Netanyahu won elections last week while standing charges on corruption and political dysfunction.
The elections, which kicked off on Tuesday, are the fifth attempt by Israel in only four years to end a paralyzing political stalemate in Tel Aviv, amid deep political divisions among the regime’s political parties.
Under Netanyahu’s government in 2020, the Israeli regime normalized ties with the United Arab Emirates and Bahrain.
Bahrain’s main opposition group al-Wefaq and the kingdom’s top cleric Sheikh Isa Qassim have repeatedly condemned the normalization move made by the al-Khalifa dynasty.
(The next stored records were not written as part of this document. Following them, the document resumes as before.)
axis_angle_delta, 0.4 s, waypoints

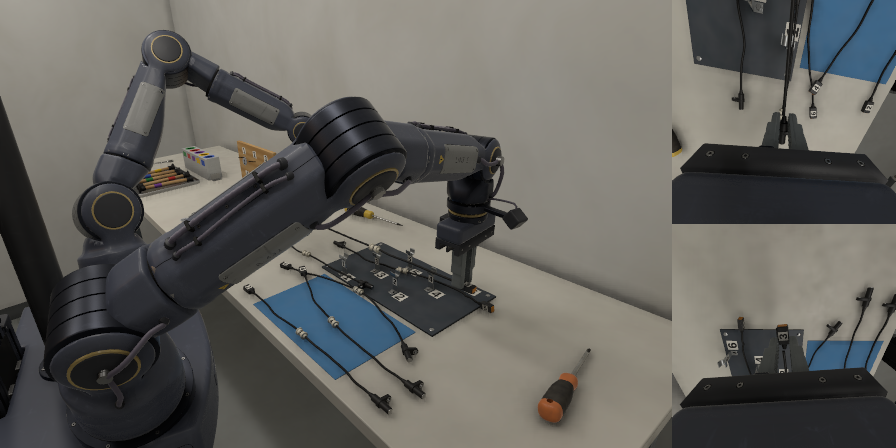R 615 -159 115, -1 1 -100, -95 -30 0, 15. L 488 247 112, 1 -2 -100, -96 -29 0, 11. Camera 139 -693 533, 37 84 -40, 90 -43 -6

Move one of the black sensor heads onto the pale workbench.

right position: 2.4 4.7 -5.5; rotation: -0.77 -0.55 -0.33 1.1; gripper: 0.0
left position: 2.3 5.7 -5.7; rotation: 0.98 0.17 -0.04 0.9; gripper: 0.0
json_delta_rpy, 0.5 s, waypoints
Netanyahu signed agreements with Emirati Foreign Minister Sheikh Abdullah bin Zayed Al Nahyan and Bahrain’s Foreign Minister Abdullatif Al Zayani during an official ceremony hosted by former US president Donald Trump at the White House in September 2020.
Sudan and Morocco followed suit later in the year and inked similar US-brokered normalization deals with the occupying regime.
Spearheaded by the UAE, the move has sparked widespread condemnations from the Palestinians as well as nations and human rights advocates across the globe, especially within the Muslim world.
Palestinians slammed the deals as a treacherous “stab in the back” and a betrayal of their cause against the decades-long Israeli occupation of Palestinian territories. Palestinians are seeking an independent state in the occupied West Bank and the Gaza Strip with East al-Quds as its capital.